Nestas cartas, os enunciados sugeriam diferentes exercícios diarísticos, como “Hoje vou escrever um poema, ou um texto. Quem sabe a letra de uma futura música? Será sobre um sentimento ou um acontecimento? A quem é dirigido?” ou “Desenho sobre o meu futuro” ou “Registo de uma cena que me tenha marcado no dia de hoje, seja na cela, no pátio, entre colegas”. E as cartas, os poemas, os desenhos foram chegando.
Podemos dizer que o tema, para estas pessoas confinadas numa prisão, já não era novidade – mas nem assim ficaram imunes aos efeitos da pandemia. Filipa Reis explica que, neste caso, “o confinamento é muito pior do que para nós, porque todas as alegrias que existiam durante a semana foram retiradas, fosse de visitas como nós, fosse de visitas de familiares. Portanto, é quase um confinamento ao quadrado”. E isto é, certamente, uma situação difícil de imaginar para alguém que vive em liberdade, “mesmo depois de ter vivido numa situação de confinamento”.
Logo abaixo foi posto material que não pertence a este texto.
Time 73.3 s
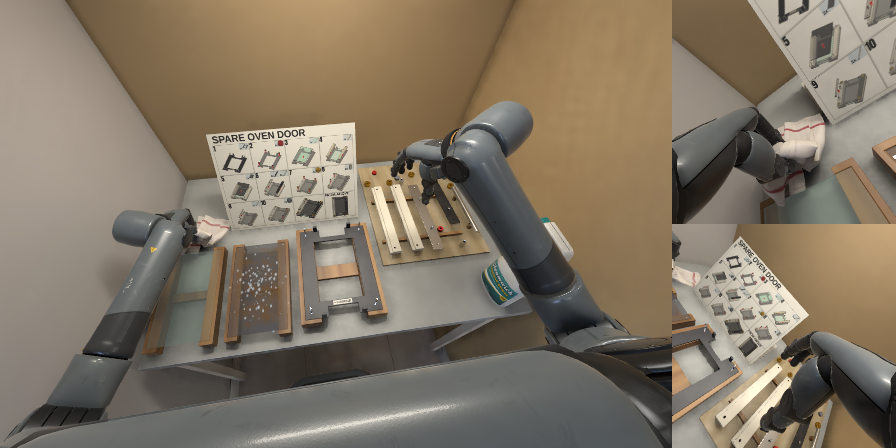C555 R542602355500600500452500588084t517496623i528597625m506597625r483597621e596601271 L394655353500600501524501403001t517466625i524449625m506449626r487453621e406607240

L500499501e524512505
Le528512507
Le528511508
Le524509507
Não será por isso de estranhar a adesão dos reclusos a estes estímulos, à possibilidade de exteriorizar uma realidade sufocante e solitária. “Recebemos um conjunto de material tão interessante que agora a fase em que estamos é a de tentar abrir ainda mais esta ideia de parceria artística (…). Estamos a tentar convidar artistas de outros campos das artes e pôr esses artistas em diálogo com o material que foi produzido”, conta Filipa. E acrescenta que “é esta a grande conclusão do efeito da pandemia no nosso projeto. Perante esta dificuldade nós identificamos outras oportunidades. Em vez de parar, continuámos, e esse continuar transforma-se noutra coisa”.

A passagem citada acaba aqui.